Applied StemCell expands manufacturing facility to support cell and gene therapies
The Milpitas, California cell and gene therapy CRO/CDMO, whose focus is on supporting the research community and biotechnology industry in developing and manufacturing cell and gene products, has successfully carried out cell banking and product manufacturing projects in its current cGMP suite and is now set on building 4 additional cGMP cleanrooms, cryo-storage space, and a process development and QC/QA space.
The expansion of the facility will increase its cell banking and cell product manufacturing capacity and allow ASC’s team of experts to work simultaneously on multiple manufacturing projects such as iPSC generation, gene editing, differentiation, and cell bank manufacturing for safe and efficacious therapeutic products.
ASC estimates it will be able to take on four times as many projects once the expansion is complete early next year. Work on construction will begin within the next month and the company has already started the process to hire new staff.
President and CEO, Dr. Ruby Yanru Chen-Tsai, Ph.D. said, “We are committed to becoming a CDMO leader to support regenerative medicine and cell/gene therapy development and manufacturing. We aim to expand our bio-manufacturing capacity to meet the fast-growing demand in the cell and gene therapy industry.
"Our unique platform of GMP-grade allogeneic iPSC and TARGATT gene editing technology provides our partners great advantages, including shorter manufacturing timelines, non-viral gene editing, and genomic stability and safety.”

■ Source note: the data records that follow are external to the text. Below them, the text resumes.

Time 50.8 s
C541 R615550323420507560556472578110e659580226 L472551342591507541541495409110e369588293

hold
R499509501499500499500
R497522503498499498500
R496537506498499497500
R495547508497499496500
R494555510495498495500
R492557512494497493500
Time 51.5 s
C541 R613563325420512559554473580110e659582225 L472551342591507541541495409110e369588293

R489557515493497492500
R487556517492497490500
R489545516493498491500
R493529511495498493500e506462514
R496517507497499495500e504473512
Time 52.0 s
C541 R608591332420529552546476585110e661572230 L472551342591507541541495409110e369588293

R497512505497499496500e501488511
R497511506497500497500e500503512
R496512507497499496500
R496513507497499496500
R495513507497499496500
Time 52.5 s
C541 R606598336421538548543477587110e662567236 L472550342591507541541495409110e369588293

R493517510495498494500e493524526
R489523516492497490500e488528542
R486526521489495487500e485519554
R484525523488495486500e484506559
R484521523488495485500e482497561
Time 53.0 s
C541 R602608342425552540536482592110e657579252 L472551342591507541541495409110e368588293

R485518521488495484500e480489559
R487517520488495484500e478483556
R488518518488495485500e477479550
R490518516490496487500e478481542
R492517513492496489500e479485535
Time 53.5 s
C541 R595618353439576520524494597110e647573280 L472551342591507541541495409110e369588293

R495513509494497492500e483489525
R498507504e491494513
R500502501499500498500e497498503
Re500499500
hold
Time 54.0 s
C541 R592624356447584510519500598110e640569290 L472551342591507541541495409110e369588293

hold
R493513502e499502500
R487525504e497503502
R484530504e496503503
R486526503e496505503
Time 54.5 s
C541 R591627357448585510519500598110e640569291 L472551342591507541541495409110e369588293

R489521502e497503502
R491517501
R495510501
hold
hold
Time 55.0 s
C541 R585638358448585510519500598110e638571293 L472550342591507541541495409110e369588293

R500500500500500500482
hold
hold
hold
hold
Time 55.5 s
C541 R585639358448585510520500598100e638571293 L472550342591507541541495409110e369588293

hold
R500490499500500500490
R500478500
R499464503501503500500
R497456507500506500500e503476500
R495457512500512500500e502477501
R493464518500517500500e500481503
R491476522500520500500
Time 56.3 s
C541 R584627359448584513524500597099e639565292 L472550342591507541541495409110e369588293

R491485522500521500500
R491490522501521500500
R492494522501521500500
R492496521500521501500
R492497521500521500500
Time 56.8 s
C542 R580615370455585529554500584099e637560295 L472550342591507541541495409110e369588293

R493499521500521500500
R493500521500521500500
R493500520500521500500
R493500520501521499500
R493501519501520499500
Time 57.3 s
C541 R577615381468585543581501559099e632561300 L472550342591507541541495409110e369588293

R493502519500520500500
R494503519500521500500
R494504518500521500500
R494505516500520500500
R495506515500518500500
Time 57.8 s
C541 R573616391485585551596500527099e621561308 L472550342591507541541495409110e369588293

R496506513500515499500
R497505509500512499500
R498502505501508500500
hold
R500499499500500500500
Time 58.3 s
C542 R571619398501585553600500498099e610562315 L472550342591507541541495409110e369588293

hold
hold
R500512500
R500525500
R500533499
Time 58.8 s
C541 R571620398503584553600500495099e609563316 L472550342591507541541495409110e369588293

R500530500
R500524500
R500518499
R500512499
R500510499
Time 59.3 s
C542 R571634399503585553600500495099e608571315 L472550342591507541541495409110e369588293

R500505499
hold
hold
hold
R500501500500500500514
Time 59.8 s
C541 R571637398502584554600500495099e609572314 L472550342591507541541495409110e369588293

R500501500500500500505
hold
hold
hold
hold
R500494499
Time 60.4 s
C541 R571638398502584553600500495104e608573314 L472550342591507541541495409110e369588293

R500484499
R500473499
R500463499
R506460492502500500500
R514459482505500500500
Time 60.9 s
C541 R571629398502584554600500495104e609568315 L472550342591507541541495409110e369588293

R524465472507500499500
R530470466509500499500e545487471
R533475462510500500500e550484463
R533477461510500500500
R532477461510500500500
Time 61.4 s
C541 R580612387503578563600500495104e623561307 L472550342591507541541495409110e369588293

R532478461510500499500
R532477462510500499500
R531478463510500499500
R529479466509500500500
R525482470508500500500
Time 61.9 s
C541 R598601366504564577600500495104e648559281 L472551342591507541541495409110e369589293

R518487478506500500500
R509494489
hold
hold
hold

ASC has a Drug Manufacturing License from the California Department of Public Health, Food and Drug Branch (FDB). It has a Quality Management System (ISO 13485 certified) and established cGMP-compliant protocols for cell banking and manufacturing, iPSC generation, genome editing, iPSC differentiation, and cell product manufacturing.
With over 13 years of gene-editing and stem cell expertise, ASC offers customized cell and gene CRO/CDMO solutions. Its core iPSC and genome editing (CRISPR and TARGATT) technologies, facilitate site-specific, large cargo (up to 20kb) transgene integration and the development of allogenic cell products.